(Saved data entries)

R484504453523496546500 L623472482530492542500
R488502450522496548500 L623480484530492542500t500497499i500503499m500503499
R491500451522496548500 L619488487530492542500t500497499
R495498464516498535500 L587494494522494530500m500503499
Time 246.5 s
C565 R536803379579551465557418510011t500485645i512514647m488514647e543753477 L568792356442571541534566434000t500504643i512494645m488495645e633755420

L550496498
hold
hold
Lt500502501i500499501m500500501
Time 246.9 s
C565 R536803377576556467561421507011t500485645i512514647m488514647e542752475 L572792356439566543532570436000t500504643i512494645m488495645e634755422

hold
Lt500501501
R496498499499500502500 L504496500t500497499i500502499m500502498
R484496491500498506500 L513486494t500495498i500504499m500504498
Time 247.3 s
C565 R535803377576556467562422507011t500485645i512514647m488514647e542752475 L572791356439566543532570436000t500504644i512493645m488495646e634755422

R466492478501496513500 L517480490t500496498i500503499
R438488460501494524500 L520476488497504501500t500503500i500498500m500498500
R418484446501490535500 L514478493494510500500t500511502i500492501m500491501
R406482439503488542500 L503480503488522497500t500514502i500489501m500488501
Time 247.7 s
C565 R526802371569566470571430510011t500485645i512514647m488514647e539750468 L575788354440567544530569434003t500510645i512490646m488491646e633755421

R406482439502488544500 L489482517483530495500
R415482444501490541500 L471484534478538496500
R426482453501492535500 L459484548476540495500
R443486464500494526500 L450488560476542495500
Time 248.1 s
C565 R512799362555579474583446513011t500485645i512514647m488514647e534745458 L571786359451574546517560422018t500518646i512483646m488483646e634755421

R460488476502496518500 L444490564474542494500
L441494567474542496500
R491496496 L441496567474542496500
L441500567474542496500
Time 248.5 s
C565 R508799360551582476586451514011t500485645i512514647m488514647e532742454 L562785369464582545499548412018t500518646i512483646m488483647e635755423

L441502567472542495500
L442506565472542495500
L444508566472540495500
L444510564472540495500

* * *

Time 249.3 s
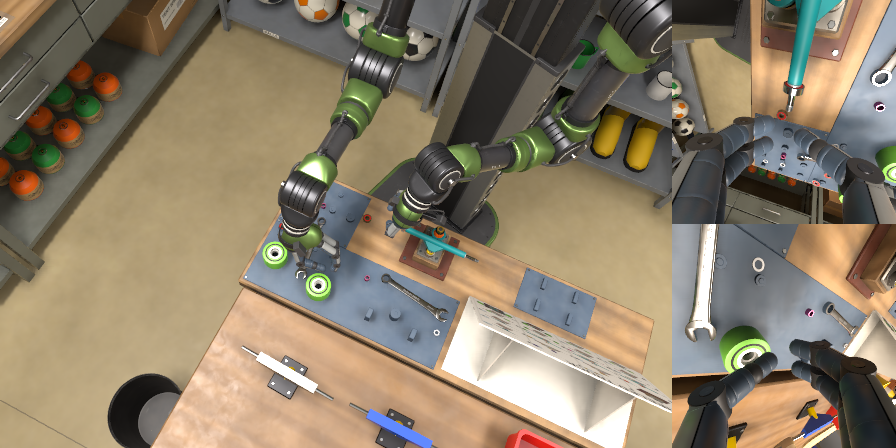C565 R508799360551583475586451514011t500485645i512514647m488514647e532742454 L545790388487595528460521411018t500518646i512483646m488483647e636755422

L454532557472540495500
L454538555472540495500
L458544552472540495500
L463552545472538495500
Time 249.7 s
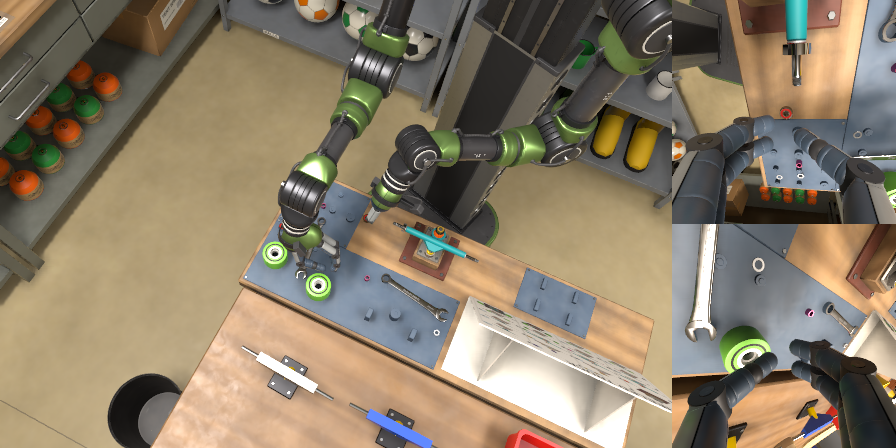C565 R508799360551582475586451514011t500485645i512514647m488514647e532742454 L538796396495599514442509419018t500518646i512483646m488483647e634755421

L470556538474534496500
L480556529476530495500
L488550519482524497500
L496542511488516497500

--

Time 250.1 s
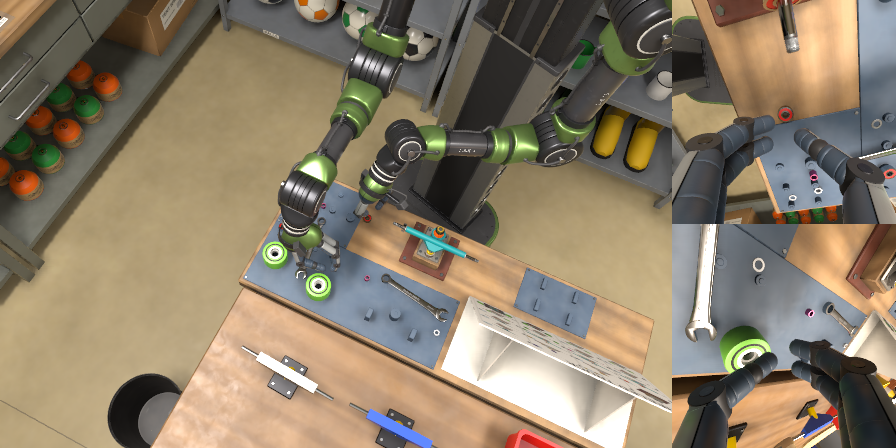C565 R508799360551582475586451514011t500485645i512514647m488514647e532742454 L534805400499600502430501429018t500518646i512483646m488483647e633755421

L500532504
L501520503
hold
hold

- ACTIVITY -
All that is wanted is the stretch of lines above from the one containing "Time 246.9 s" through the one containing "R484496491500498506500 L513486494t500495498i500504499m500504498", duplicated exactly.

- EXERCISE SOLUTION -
Time 246.9 s
C565 R536803377576556467561421507011t500485645i512514647m488514647e542752475 L572792356439566543532570436000t500504643i512494645m488495645e634755422

hold
Lt500501501
R496498499499500502500 L504496500t500497499i500502499m500502498
R484496491500498506500 L513486494t500495498i500504499m500504498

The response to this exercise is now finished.